Fall colours can be very different from place to place. Some areas will have a very short colour-changing season of a week or less, while elsewhere it can last nearly a month. Every location will produce different colours, depending on the type of flora and other factors such as climate and soil.
The hillsides of New England, which attract thousands of photographers every year, are famous for their dappled assortment of species producing different shades, ranging between reds and greens.
The Sierra Mountains of California and Nevada, on the other hand, are known for their vast yellow forests of Aspen and Birch.
Do some research into your area to find out when the leaves are expected to change so you can make the most of this opportunity. A quick Google search will help you find the best areas for autumn foliage in your vicinity.
If you’re planning a photo expedition, you can use services such as Flickr and Panoramio to see what different areas look like at different times of the season, simply by searching tags for the time and place you’re considering.
Whatever the Weather
No matter how the weather behaves when you go out shooting, you can get great shots in any type of light. If it’s sunny, you have plenty of light to work with, but you may get harsh shadows and glare that can diminish the colours. To conquer this, try using a polarizing filter, changing your angle of view, or shooting when the sun is low in the sky.
If the sky is white, simply leave it out of the composition. The soft light of a white sky day is perfect for photographing the smaller details which will be free of bright areas and harsh shadows.
A rainy day might seem like a wash-out, but water actually brings out colour like nothing else. The best time to shoot is right after it stops raining, especially as the sun peaks through the clouds to illuminate the saturated landscape.
If there’s a sudden cold snap, you might find some frost forming on your foliage. If you brave the cold, you can capture some amazing textures, particularly in the early morning when the air is crisp.
If you position a leaf between your camera and the sun, the back lighting will illuminate it all the way through making it appear to glow and revealing the details of the veins.
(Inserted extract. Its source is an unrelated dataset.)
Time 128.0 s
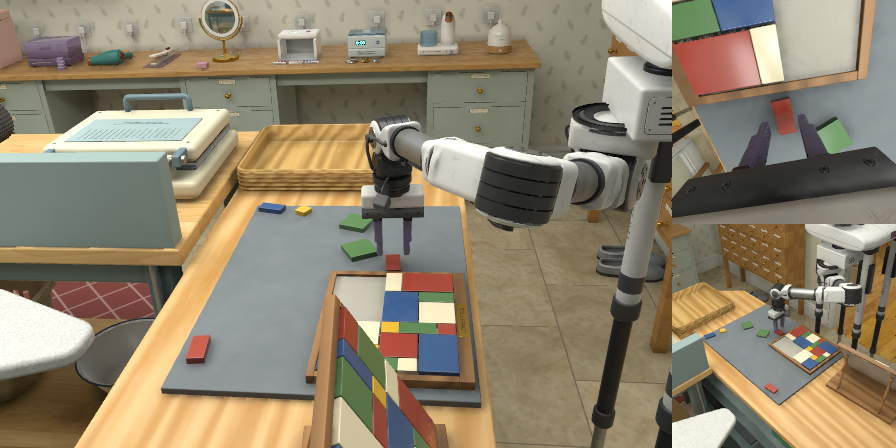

If the sky is visible between the leaves, try it on the blue sky day for a beautiful colour contrast.
Photographing leaves can be especially difficult on a windy day. On these occasions I try to find reflections of the fall colours and create a more abstract image.
Leaves that have fallen on the ground are excellent subjects. Try getting a squirrel’s point of view for a unique perspective.
Try looking straight up into the trees to emphasize their tallness and magnificence.
Combining the beautiful colours of the fall leaves with a silky smooth waterfall can be magical. Try using a long exposure to blur the water as it cascades past the fallen leaves.
A simple, minimalist composition can be just as evocative of the season as a complex scene. Try getting close to a single leaf and using a wide aperture, like f/2.8 or f/4 to achieve a shallow depth of field that isolates fine details.
- Depth of Field: Decide how much of the picture you want to be in focus, and use your aperture to control the depth of field.
- Underexpose: To deepen the tones and make the colours stand out more, underexpose your image slightly. The easiest way to do this is to locate your exposure compensation (+/-) button and dial it down somewhere between -0.5EV and -1.0EV.
- White balance: If you’re photographing during the golden hours (just before sunset or just after sunrise), you probably don’t want your camera’s auto white balance to eliminate the light’s yellow-orange tone, which is exactly what it will try to do. However, if you set your white balance to “daylight”, your pictures will retain the sun’s warm glow. Try different settings in any given lighting situation to find the best colour balance. It is particularly important to get this right if you’re shooting JPEG files, but if you use RAW format, the white balance can be perfected in post-production.
When we find a great autumn location full of dramatic colours, it can be easy to become overwhelmed by the colour and forget everything else. Fall colours don’t create a good landscape photo on their own, they simply add an element of colour. The composition should be strong even when turned black and white, so remember your basic rules of landscape composition: create a focal point, and use lines, shapes, and forms to create balance and harmony.
To create images that stand out from the rest, compose them with thought and purpose, and never be afraid to try a different angle.